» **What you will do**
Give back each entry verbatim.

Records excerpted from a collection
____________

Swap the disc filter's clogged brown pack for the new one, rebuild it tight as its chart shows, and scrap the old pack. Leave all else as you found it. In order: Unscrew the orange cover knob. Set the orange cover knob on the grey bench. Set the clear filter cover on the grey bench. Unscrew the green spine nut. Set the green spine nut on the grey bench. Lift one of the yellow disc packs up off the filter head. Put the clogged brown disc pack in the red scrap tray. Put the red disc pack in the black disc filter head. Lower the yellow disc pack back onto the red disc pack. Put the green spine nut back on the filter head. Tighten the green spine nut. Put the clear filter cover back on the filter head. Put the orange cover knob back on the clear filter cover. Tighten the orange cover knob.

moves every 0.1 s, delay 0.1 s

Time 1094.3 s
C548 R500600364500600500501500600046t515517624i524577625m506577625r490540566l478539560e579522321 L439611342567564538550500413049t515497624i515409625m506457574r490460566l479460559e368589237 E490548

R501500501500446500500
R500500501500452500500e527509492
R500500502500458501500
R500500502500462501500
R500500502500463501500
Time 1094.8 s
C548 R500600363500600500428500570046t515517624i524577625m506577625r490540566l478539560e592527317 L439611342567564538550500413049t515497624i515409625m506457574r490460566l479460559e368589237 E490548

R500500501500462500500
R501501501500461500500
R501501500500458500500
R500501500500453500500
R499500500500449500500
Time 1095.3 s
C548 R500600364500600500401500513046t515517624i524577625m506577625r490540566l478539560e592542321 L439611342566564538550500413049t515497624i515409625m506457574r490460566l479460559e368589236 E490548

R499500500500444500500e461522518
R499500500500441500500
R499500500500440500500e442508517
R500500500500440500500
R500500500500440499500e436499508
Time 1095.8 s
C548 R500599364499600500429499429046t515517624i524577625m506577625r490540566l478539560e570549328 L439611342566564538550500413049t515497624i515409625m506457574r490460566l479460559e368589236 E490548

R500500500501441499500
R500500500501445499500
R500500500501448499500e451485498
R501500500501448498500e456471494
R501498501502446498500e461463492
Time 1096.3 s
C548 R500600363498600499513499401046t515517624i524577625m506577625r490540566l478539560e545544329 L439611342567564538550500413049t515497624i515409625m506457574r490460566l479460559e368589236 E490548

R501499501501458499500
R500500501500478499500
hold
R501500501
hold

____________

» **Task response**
Swap the disc filter's clogged brown pack for the new one, rebuild it tight as its chart shows, and scrap the old pack. Leave all else as you found it. In order: Unscrew the orange cover knob. Set the orange cover knob on the grey bench. Set the clear filter cover on the grey bench. Unscrew the green spine nut. Set the green spine nut on the grey bench. Lift one of the yellow disc packs up off the filter head. Put the clogged brown disc pack in the red scrap tray. Put the red disc pack in the black disc filter head. Lower the yellow disc pack back onto the red disc pack. Put the green spine nut back on the filter head. Tighten the green spine nut. Put the clear filter cover back on the filter head. Put the orange cover knob back on the clear filter cover. Tighten the orange cover knob.

moves every 0.1 s, delay 0.1 s

Time 1094.3 s
C548 R500600364500600500501500600046t515517624i524577625m506577625r490540566l478539560e579522321 L439611342567564538550500413049t515497624i515409625m506457574r490460566l479460559e368589237 E490548

R501500501500446500500
R500500501500452500500e527509492
R500500502500458501500
R500500502500462501500
R500500502500463501500
Time 1094.8 s
C548 R500600363500600500428500570046t515517624i524577625m506577625r490540566l478539560e592527317 L439611342567564538550500413049t515497624i515409625m506457574r490460566l479460559e368589237 E490548

R500500501500462500500
R501501501500461500500
R501501500500458500500
R500501500500453500500
R499500500500449500500
Time 1095.3 s
C548 R500600364500600500401500513046t515517624i524577625m506577625r490540566l478539560e592542321 L439611342566564538550500413049t515497624i515409625m506457574r490460566l479460559e368589236 E490548

R499500500500444500500e461522518
R499500500500441500500
R499500500500440500500e442508517
R500500500500440500500
R500500500500440499500e436499508
Time 1095.8 s
C548 R500599364499600500429499429046t515517624i524577625m506577625r490540566l478539560e570549328 L439611342566564538550500413049t515497624i515409625m506457574r490460566l479460559e368589236 E490548

R500500500501441499500
R500500500501445499500
R500500500501448499500e451485498
R501500500501448498500e456471494
R501498501502446498500e461463492
Time 1096.3 s
C548 R500600363498600499513499401046t515517624i524577625m506577625r490540566l478539560e545544329 L439611342567564538550500413049t515497624i515409625m506457574r490460566l479460559e368589236 E490548

R501499501501458499500
R500500501500478499500
hold
R501500501
hold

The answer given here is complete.